Le dossier a été communiqué au procureur général.
Sur le rapport de Mme Pécaut-Rivolier, conseiller, les observations de la SCP Thouin-Palat et Boucard, avocat de la Confédération de l'artisanat et des petites entreprises du bâtiment, de la SCP Gatineau, Fattaccini et Rebeyrol, avocat de la Fédération française du bâtiment, de la SCP Lyon-Caen et Thiriez, avocat du syndicat CFE-CGC-BTP, de la Fédération générale Force ouvrière construction, et l'avis de Mme Laulom, avocat général, après débats en l'audience publique du 16 décembre 2020 où étaient présents M. Cathala, président, Mme Pécaut-Rivolier, conseiller rapporteur, M. Huglo, conseiller doyen, M. Rinuy, Mmes Ott, Sommé, conseillers, Mmes Chamley-Coulet, Lanoue, MM. Joly, Le Masne de Chermont, conseillers référendaires, Mme Laulom, avocat général, et Mme Lavigne, greffier de chambre,
la chambre sociale de la Cour de cassation, composée, en application de l'article R. 431-5 du code de l'organisation judiciaire, des président et conseillers précités, après en avoir délibéré conformément à la loi, a rendu le présent arrêt ;
Faits et procédure
1. Selon l'arrêt attaqué (Paris, 10 janvier 2019), la Confédération de l'artisanat et des petites entreprises du bâtiment (la CAPEB) a signé, le 25 janvier 1994, avec cinq organisations syndicales représentatives, un accord « relatif à la protection des salariés d'entreprises du bâtiment occupant jusqu'à dix salariés, appelés à participer aux réunions paritaires et aux réunions des organismes paritaires chargés de gérer des institutions du bâtiment ». L'accord a fait l'objet d'un arrêté d'extension le 10 juin 1994. Un avenant à cet accord, signé le 4 mai 1995, a prévu le financement du dialogue social et du droit de la négociation collective et la création notamment d'une Association paritaire nationale pour le développement de la négociation collective dans l'artisanat du bâtiment (APNAB), dont le secrétariat est assuré par la CAPEB.

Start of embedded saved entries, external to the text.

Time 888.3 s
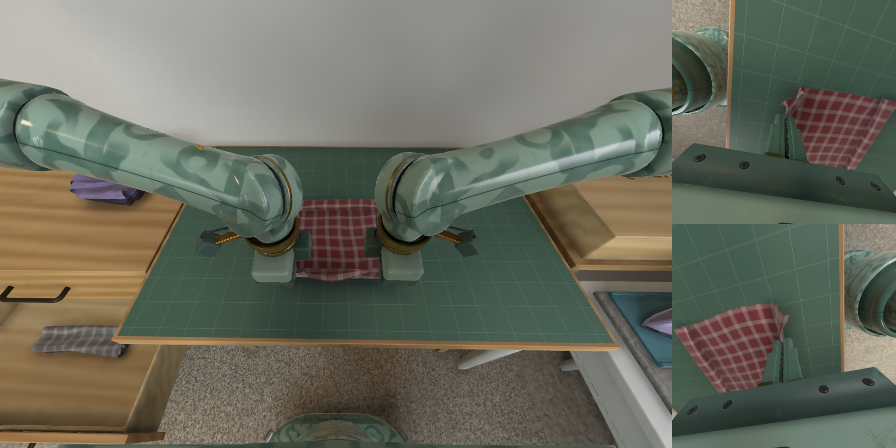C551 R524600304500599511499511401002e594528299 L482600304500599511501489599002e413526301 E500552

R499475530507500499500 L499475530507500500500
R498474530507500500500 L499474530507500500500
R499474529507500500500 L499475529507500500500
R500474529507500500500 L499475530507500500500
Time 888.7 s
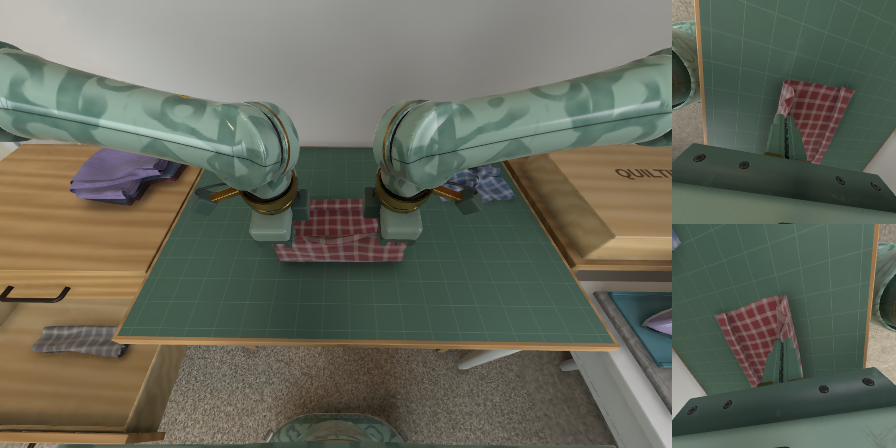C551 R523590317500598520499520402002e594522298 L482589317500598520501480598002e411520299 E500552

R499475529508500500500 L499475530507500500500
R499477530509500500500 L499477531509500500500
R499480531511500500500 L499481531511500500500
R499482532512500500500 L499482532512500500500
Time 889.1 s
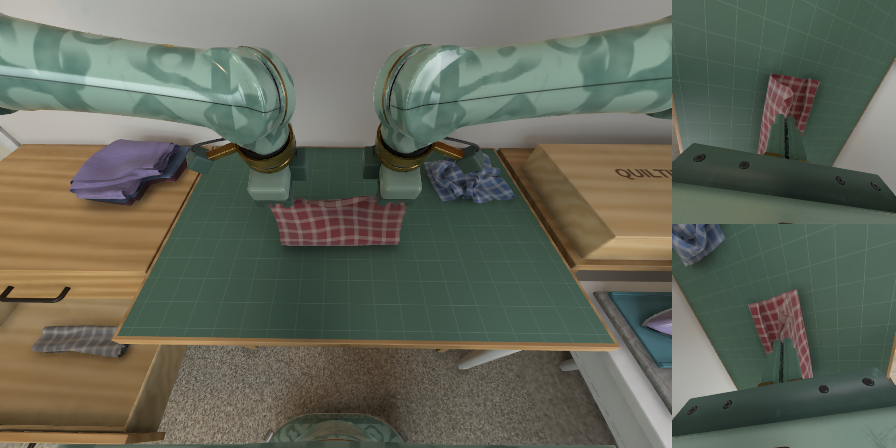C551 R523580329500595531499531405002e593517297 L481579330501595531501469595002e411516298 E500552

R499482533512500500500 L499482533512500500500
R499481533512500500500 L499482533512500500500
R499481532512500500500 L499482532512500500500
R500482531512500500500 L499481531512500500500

2. Par lettre du 7 juin 2018, la CAPEB a invité quatre organisations syndicales devant l'APNAB pour évoquer les conséquences, au regard de l'avenant du 4 mai 1995, des évolutions de représentativité au niveau de la branche résultant des arrêtés de représentativité de 2017. Un avenant a été signé le 25 juin 2018 à la suite de cette réunion.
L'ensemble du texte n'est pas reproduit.